Do You Need to do Psoas Stretches?
by James Lee on March 03, 2022
If your work involves sitting for long hours, then you need psoas stretches. That is because the psoas muscles get tightened when you sit for long and can lead to lower back pain. It can also cause a hunched over appearance with time. These stretches strengthen and release your psoas hence avoiding complications.
1. How do I Know if I Need a Psoas Stretch?
There are ways you can determine whether you need a psoas stretch. They are as discussed below.

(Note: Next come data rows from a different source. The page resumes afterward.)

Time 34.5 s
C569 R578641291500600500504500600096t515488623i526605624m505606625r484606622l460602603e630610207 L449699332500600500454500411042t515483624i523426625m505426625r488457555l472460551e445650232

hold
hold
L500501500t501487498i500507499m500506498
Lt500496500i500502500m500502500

1.1 You have a Leg Length Discrepancy
When your psoas muscle is tight, it can lead to the pelvis of one of your legs rotating forward. In turn, it causes an internal return on that leg. Your other leg will counter the imbalance by rotating externally.
As a result, the affected leg will be longer. When you are walking, the steps will drive it up to your hip socket. This condition is called leg length discrepancy. However, it can be fixed by a psoas muscle stretch.
1.2 Difficulty Moving Your Bowels
Many lumber blood vessels and nerves go through the psoas muscles. When psoas become tight, they squeeze the vessels hence compromising the blood flow to the legs and pelvic organs. They also affect their never impulses. This can contribute to constipation.
Besides this, your torso may shorten, hence reducing your internal organs’ space. Consequently, absorption and elimination of food in your body are affected.
1.3 You Feel Exhausted
The psoas muscles are responsible for ensuring that your adrenals and kidneys relax and expand well. They facilitate proper circulation of the blood because your diaphragm moves smoothly on them as you breathe. However, when they become tight, this whole process gets jeopardized.
Your adrenal glands and kidneys become imbalanced, hence causing emotional and physical exhaustion.
1.4 You Experience Knee and Low Back Pain
Sometimes you may feel this pain without any apparent reason. That is when you know that there is a problem with your psoas muscle. If it is tight, it will lock your femur into your hip socket thus making rotation in that joint difficult.
1.5 Menstrual Cramps
Tight psoas muscle can put extra pressure on your reproductive organs. Therefore, it may partially contribute to you experiencing severe menstrual cramps.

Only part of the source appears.